Big Data
From Christoph's Personal Wiki
Big Data is a term for data sets that are so large or complex that traditional data processing application softwares are inadequate to deal with them. Challenges include capture, storage, analysis, data curation, search, sharing, transfer, visualization, querying, updating, and information privacy. The term "big data" often refers simply to the use of predictive analytics, user behaviour analytics, or certain other advanced data analytics methods that extract value from data, and seldom to a particular size of data set.
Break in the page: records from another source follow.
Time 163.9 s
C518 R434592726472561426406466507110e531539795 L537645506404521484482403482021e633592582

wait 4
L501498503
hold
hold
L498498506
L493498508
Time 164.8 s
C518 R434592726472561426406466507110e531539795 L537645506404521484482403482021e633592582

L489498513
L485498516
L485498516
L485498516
- Doug Laney's "4 V's of Big Data":[1]
- Volume
- Extremely large volumes of data (i.e., peta- or exa-bytes, as of February 2017)
- Variety
- Various forms of data (structured, semi-structured, and unstructured)
- Velocity
- Real-time (e.g., IoT, social media, sensors, etc.), batch, streams of data. Is usually either human- or machined-generated data.
- Veracity or variability
- Inconsistent, sometimes inaccurate, varying, or missing data
- Format of Big Data:
- Structured
- Data that has a defined length and format (aka "schema"). Examples include numbers, words, dates, etc. Easy to store and analyse. Often managed using SQL.
- Semi-structured
- Between structured and unstructured. Does not conform to a specific format, but is self-describing and involving simple key-value pairs. Examples include JSON, SWIFT (financial transactions), and EDI (healthcare).
- Unstructured
- Data that does not follow a specific format. Examples include audio, video, images, text messages, etc.
- Big Data Analytics:
- Basic analytics
- Reporting, dashboards, simple visualizations, slicing and dicing.
- Advanced analytics
- Complex analytics models using machine learning, statistics, text analytics, neural networks, data mining, etc.
- Operationalized analytics
- Embedded big data analytics in a business process to streamline and increase efficiency.
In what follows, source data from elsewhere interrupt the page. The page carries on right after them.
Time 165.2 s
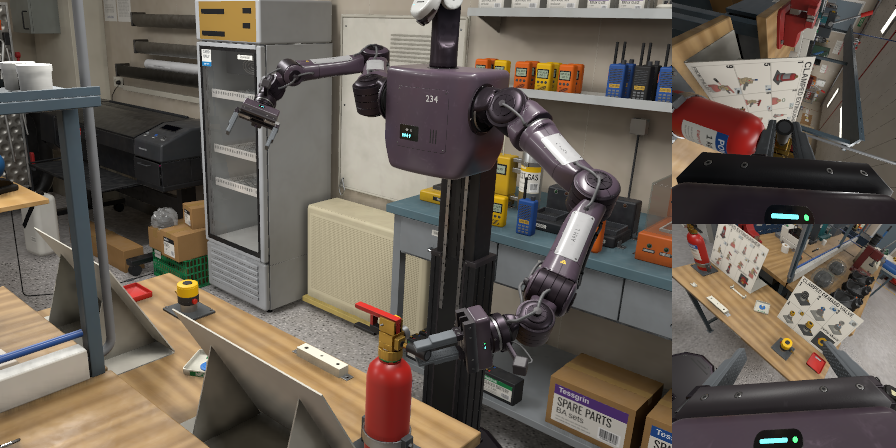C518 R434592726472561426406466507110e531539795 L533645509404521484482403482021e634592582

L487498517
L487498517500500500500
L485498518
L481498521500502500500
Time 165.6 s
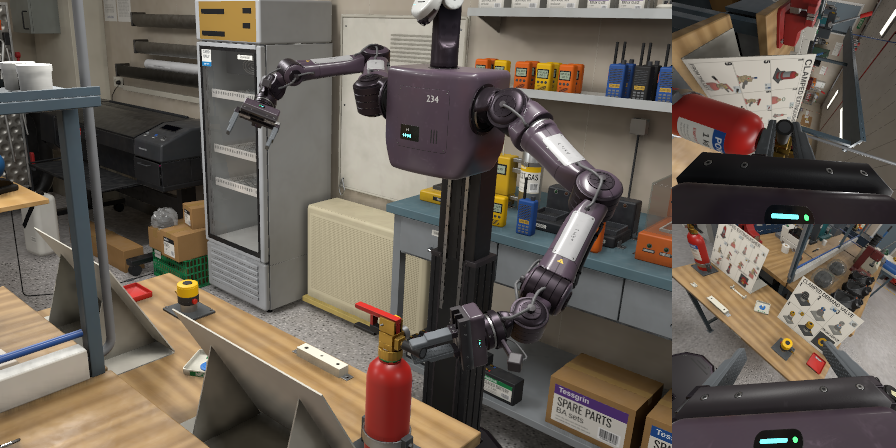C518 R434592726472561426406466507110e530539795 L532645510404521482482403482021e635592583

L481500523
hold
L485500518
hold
- Analytics for business decisions
- Implemented for better decision-making, which drives revenue.
- What is IoT?
- Internet of Things
- Physical objects that are connected to the Internet
- Identified by an IP address (IPv4 now; IPv6 in the future)
- Devices communicate with each other and other Internet-enabled devices and systems
- Includes everyday devices that utilize embedded technology to communicate with an external environment by connecting to the Internet
- IoT data is high volume, high velocity, high variety, and high veracity
- Examples of IoT:
- Security systems
- Thermostats (e.g., Nest)
- Vehicles
- Electronic appliances
- Smart-lighting in households or commercial buildings (e.g., Philips Hue)
- Fitness devices (e.g., Fitbit)
- Sensors to measure environmental parameters (e.g., temperature, humidity, wind, etc.)
- Hadoop
- A software ecosystem that enables massively parallel computations distributed across thousands of (commodity) servers in a cluster
References
- ↑ 4 Vs For Big Data Analytics. 2013-06-31.